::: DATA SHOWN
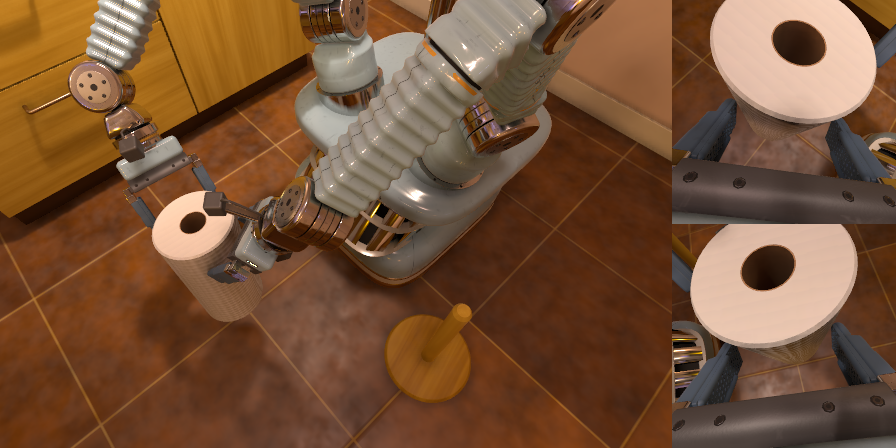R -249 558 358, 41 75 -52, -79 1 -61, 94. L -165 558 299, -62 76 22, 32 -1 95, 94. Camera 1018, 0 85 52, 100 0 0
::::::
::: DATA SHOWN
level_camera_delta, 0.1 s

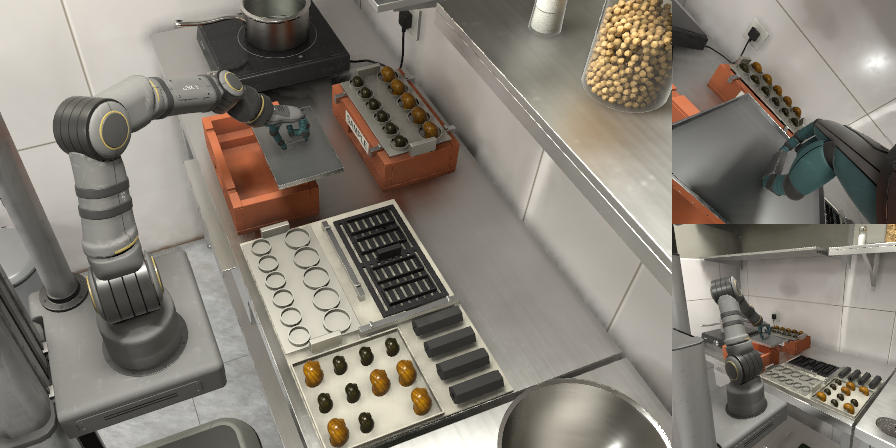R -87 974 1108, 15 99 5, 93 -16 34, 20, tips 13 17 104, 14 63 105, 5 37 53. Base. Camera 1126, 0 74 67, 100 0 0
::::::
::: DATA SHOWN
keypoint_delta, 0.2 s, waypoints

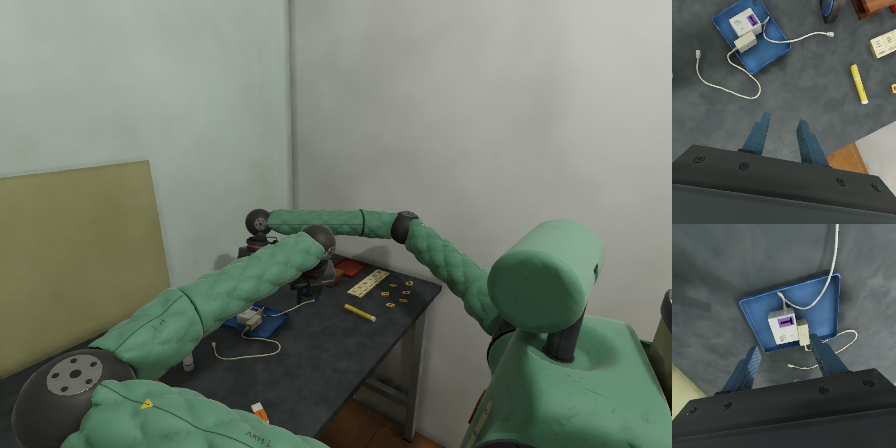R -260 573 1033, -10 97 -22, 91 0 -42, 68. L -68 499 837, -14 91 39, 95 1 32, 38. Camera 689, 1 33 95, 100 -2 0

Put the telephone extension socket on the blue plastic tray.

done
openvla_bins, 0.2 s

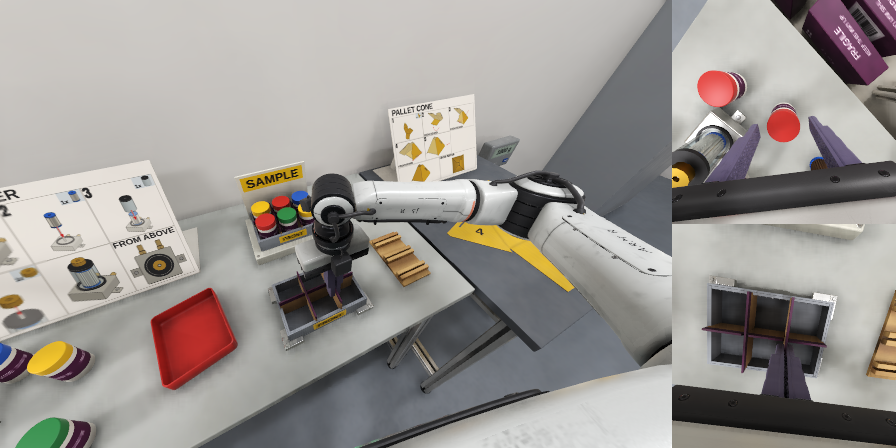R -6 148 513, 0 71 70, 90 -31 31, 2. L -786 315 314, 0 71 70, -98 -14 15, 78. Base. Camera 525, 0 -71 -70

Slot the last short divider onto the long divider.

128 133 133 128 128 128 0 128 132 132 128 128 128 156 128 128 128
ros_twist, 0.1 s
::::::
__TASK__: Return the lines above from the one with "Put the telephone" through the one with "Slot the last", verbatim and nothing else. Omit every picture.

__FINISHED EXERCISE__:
Put the telephone extension socket on the blue plastic tray.

done
openvla_bins, 0.2 s

R -6 148 513, 0 71 70, 90 -31 31, 2. L -786 315 314, 0 71 70, -98 -14 15, 78. Base. Camera 525, 0 -71 -70

Slot the last short divider onto the long divider.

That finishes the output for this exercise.